Despertei enferrujado, quase velho, calcei os chinelos de pano vermelho desbotado e decidi abrir a janela para encontrar algum ar fresco. Não me espantei ao encarar uma cidade silenciosa e úmida: os únicos resquícios de vida que ocupavam esse mundo eram aquelas malditas, repulsivas e asquerosas mariposas que voavam em volta do também único poste da rua. Formavam nuvens esbranquiçadas e, ao raiar do dia, jaziam quietas e desprezíveis no chão, ao pé do poste, onde os cachorros mijam.

A maioria das coisas de lá, de onde eu vim, era única, mas isso não significava que fossem boas ou ímpares, ou que talvez me transformassem num indivíduo privilegiado. Dividiam-se num único mercado, num único hospital, até mesmo num único puteiro, enfim, num único e unilateral modo de viver e espionar o passar dos dias alheios. E após dividirem-se, uniam-se todos pela insignificância. A grande e estúpida união pela mesquinhez, pelo cochicho e pelos olhares de canto de olho.

De qualquer forma, abri a janela para tomar um ar fresco e o que acabou atingindo-me em cheio foi uma lufada de problemas e pensamentos, que no momento significavam a mesma coisa. Num sobressalto, ouvi o despertador: hora dos remédios. Arrastei-me até a cozinha, mais precisamente até um armário branco e velho de madeira, num ângulo reto onde o balcão era o cateto A, enquanto a parede inútil do quadro de mau-gosto fazia as vezes de cateto B. Lá encontrei, sem nem mesmo olhar, a caixa que usava para guardar meus remédios. Maldito vício do hábito que nos faz até mesmo enxergar no escuro.

Rabiscada na tampa, destacava-se a inscrição “caixa da doença”. Abri-a e encontrei prontamente meu fiel companheiro, Haloperidol. Comprimidos numa mão, um copo d’água na outra, enfiei-os goela abaixo. Instantaneamente, como se aquele comprimido contivesse 500mg puras de melancolia ou qualquer fossa do tipo, me senti sozinho num mundo que não me pertencia. Ao mesmo tempo, senti que, se algum dia estivesse em apuros, o que chegaria até mim não seria a heroica e midiática mão salvadora, mas uma rajada de projéteis disparados por aqueles estúpidos olhares.

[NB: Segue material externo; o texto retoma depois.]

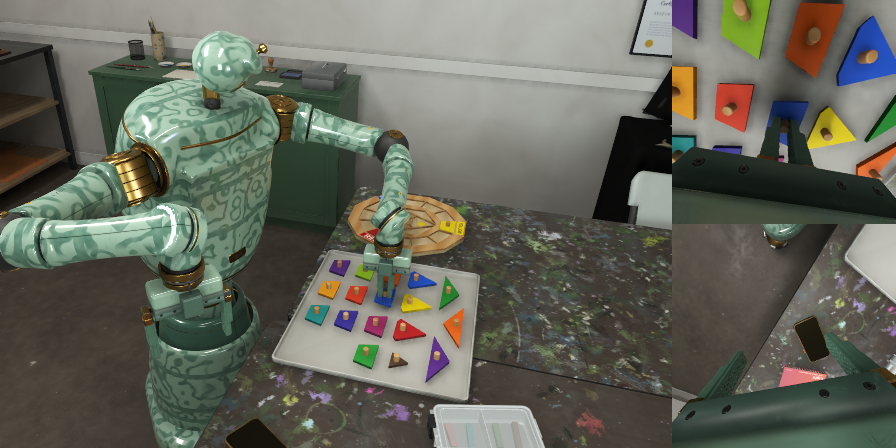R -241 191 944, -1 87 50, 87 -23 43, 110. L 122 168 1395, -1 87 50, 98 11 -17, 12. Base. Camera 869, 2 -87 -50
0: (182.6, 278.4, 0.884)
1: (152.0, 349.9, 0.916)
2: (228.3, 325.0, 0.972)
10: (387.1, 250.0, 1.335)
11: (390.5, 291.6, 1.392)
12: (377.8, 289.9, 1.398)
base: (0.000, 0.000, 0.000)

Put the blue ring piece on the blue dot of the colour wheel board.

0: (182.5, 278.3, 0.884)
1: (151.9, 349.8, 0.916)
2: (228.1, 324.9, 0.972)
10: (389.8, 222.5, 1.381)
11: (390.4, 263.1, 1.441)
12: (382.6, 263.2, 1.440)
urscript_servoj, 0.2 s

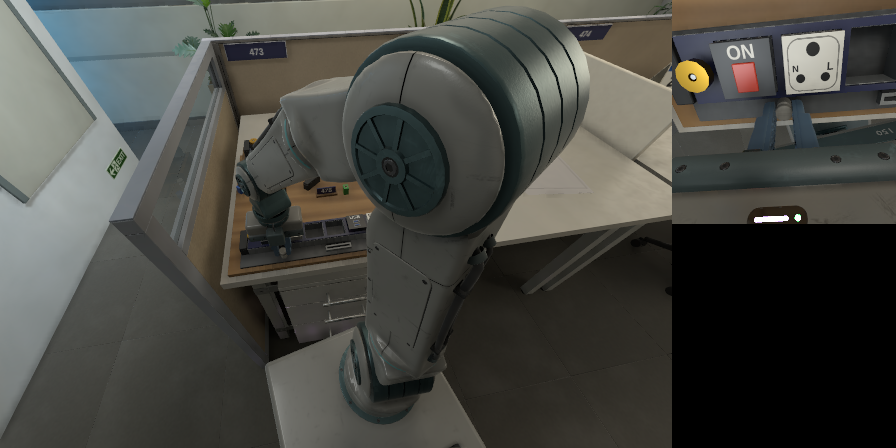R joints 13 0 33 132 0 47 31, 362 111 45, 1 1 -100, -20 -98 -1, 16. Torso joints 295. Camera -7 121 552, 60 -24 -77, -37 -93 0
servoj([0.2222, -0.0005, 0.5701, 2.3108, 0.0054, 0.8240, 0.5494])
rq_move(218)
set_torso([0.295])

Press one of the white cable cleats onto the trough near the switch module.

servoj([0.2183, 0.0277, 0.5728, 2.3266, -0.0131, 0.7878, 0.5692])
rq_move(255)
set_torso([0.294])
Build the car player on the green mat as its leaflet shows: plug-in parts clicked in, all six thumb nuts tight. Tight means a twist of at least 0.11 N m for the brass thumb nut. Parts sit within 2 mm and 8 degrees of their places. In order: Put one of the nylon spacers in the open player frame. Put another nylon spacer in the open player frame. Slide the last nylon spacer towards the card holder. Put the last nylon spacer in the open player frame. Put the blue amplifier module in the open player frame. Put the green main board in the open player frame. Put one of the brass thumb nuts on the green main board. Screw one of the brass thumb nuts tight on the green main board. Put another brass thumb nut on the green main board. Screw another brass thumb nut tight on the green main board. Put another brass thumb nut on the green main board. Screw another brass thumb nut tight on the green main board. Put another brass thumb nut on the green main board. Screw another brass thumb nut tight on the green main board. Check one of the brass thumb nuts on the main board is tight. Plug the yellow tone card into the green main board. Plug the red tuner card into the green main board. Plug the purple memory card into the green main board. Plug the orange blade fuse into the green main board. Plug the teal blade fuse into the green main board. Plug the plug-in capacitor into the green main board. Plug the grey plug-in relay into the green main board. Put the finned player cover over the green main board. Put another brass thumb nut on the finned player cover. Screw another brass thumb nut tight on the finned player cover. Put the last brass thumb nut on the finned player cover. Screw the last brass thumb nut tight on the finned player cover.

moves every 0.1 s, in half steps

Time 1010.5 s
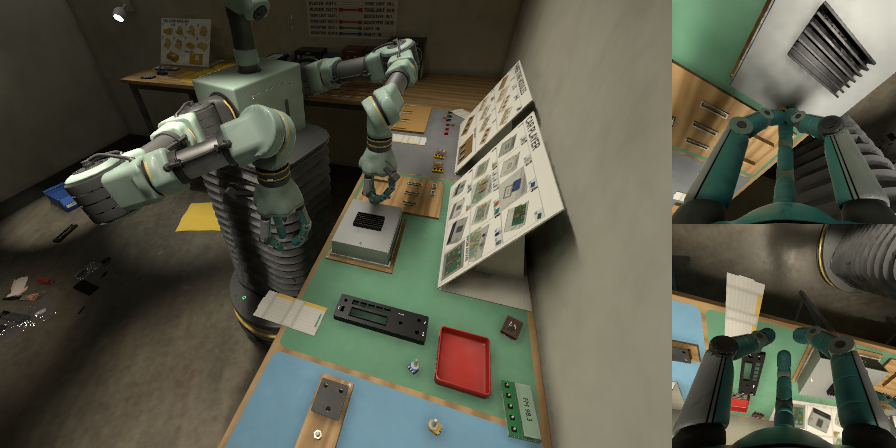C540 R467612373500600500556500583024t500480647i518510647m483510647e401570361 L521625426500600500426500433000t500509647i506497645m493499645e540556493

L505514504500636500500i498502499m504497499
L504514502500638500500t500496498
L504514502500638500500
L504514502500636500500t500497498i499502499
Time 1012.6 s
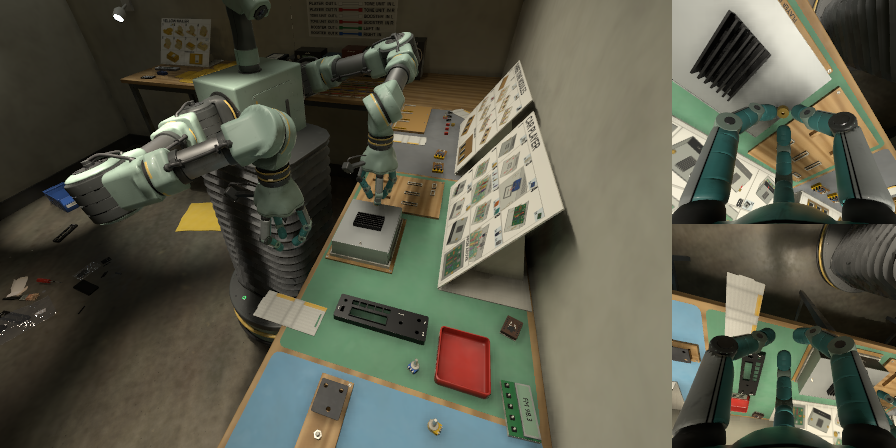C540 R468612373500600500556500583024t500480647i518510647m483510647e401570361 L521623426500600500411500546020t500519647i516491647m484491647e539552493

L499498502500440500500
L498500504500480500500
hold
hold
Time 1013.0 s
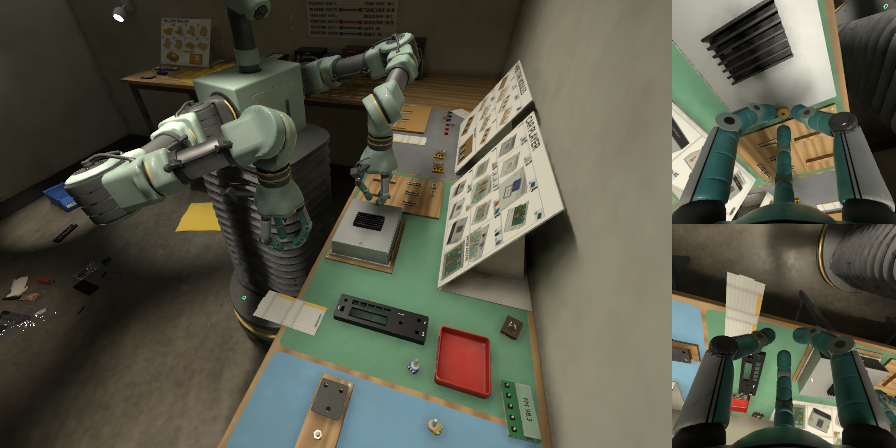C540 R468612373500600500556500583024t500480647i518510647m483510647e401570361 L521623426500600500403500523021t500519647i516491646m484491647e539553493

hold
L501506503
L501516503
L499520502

Alma dilacerada, eu carregava a certeza de que jamais poderia contar com quer quem que fosse. Quanta solidão, tudo o mesmo nada. Melhor dormir logo, deixar o tempo escoar aos poucos para ver se as coisas melhoram. Se não houver melhora, pelo menos metamorfose.

Era madrugada quando acordei espontaneamente. Abri os olhos, simplesmente, como se não tivesse dormido um segundo sequer. Completamente lúcido busquei o relógio digital no criado mudo. As irritantes luzes vermelhas indicavam quatro e cinquenta da manhã. Calcei novamente o surrado chinelo de pano e fui até a janela. Olhei novamente para aquelas das quais senti nojo anteriormente. As mariposas unidas, batendo suas frágeis e ojerizas asas, todas elas sedentas de luz e calor como qualquer ser, humano ou não.

16991635._SX540_A hipótese de virar uma delas atraía-me no começo, sutilmente, como uma mulher que se insinua aos poucos. Matutei a ideia durante uns bons não-sei-quantos minutos e decidi que queria sim, queria juntar-me àquela nuvem disforme de asas e patas e aquele pó que dizem deixar cego. Reparei numa mão, na minha mão, tocando a trava metálica da janela. Três andares abaixo um cachorro latia choroso, mas já tinha ido embora. A perna esquerda primeiro, debochando da superstição. Instantes depois, já de corpo inteiro na balaustrada e seguro como jamais estive, respirei fundo. Ouvindo o chamado, quis voar e então voei.

Lamentavelmente tudo era um sonho.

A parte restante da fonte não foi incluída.